# Compound Interest Quiz Set 012

### Question 1

What is the difference between the simple interest and compound interest at the rate of 12% for 1 year? The compounding is half-yearly, and the principal is Rs. 60000.

A

Rs. 216.

B

Rs. 316.

C

Rs. 116.

D

Rs. 416.

Soln.
Ans: a

The simple interest SI = (P × r)/100 = (60000 × 12)/100 = Rs. 7200. Compound interest will have half interest rate and n = 2. By shortcut formula, we have CI = \${P × R × (R + 200)}/10000\$ = \${60000 × 6 × (6 + 200)}/10000\$ = Rs. 7416. The difference = Rs. 216.

### Question 2

The amount of Rs. 2000000 earns an interest of Rs. 590058 @9% compounded annually.
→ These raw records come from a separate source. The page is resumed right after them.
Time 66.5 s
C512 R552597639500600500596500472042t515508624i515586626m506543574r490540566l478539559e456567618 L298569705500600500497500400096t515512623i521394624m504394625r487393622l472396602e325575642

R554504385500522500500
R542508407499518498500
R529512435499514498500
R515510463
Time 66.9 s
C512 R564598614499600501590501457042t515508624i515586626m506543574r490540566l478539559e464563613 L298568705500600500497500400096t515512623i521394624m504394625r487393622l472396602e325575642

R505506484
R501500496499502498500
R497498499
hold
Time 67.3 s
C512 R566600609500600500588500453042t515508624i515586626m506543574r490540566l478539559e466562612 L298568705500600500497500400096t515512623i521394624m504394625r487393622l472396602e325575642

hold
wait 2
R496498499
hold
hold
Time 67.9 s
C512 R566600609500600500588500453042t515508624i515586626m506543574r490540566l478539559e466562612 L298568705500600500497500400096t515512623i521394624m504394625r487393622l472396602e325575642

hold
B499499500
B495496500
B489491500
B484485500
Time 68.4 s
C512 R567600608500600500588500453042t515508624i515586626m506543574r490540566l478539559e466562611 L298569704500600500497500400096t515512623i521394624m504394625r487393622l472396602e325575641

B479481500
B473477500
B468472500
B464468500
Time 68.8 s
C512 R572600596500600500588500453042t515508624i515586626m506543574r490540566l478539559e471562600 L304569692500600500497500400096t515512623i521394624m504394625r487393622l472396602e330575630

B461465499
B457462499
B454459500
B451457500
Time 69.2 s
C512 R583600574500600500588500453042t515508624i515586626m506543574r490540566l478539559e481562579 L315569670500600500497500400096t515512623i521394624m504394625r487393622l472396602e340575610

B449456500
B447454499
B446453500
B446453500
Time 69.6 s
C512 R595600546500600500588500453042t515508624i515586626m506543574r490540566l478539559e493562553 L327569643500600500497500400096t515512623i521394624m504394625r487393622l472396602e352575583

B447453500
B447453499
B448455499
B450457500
What is the investment period in years?

A

3 years.

B

2 years.

C

1 year.

D

1/2 year.

Soln.
Ans: a

The amount is 2000000 + 590058. So 2590058 = 2000000 × \$(109/100)^n\$. So \$2590058/2000000\$ = \$(109/100)^n\$, which can be put in the form \$(109/100)^3\$ = \$(109/100)^3\$, so n = 3 years.

### Question 3

A bank offers an interest rate of 6% compounded annually. Initially I deposit Rs. 90000 in the bank under this scheme. After 1 year I again deposit Rs 90000. What is the total amount that I will get after 2 years?

A

Rs. 196524.

B

Rs. 196624.

C

Rs. 196424.

D

Rs. 196724.

Soln.
Ans: a

Let P, A, r and n have their usual meanings. For the first deposit n = 2, and for the second deposit n = 1. So total amount is P × \$((1 + r/100)^2 + (1 + r/100))\$ = \$P/10000\$ × \$((100 + r)^2 + 100(100 + r))\$ = \$P/10000 × (100 + r)\$ × \$(100 + r + 100)\$ which equals \${P × (100 + r) × (200 + r)}/10000.\$ Putting r = 6 and P = 90000 and cancelling 10000, we get 9 × 106 × 206 = Rs. 196524.

### Question 4

An amount P is invested for 2 years @5% p.a. The simple interest is Rs. 7000. What would be the compound interest on the same amount, at the same rate and for the same time, compounded annually?

A

Rs. 7175.

B

Rs. 7275.

C

Rs. 7075.

D

Rs. 7375.

Soln.
Ans: a

Let SI, P, r, t have usual meanings. Then, for 2 years, SI = (P × r × 2)/100. So P = \$(50 × SI)/r\$. The compound interest for 2 years by shortcut formula is \${P × r × (200 + r)}/10000\$. Putting P here, it becomes, \${{(50 × SI)/r} × r × (200 + r)}/10000\$ = \${SI × (r + 200)}/200\$ = \${7000 × (5 + 200)}/200\$ = Rs. 7175.

### Question 5

The compound amount after 3 years on a principal of Rs. x is same as that on a principal of Rs. (621 - x) after 4 years, then what is x if the rate of interest is 7% p.a. compounded yearly?

A

Rs. 321.

B

Rs. 421.

C

Rs. 221.

D

Rs. 521.

Soln.
Ans: a

We have x × \$(1 + 7/100)^3\$ = (621 - x) × \$(1 + 7/100)^4\$. Cancelling, we get x = (621 - x) × (1 + 7/100). Simplifying, x = \${621 × (100 + 7)}/(200 + 7)\$, which gives x = Rs. 321.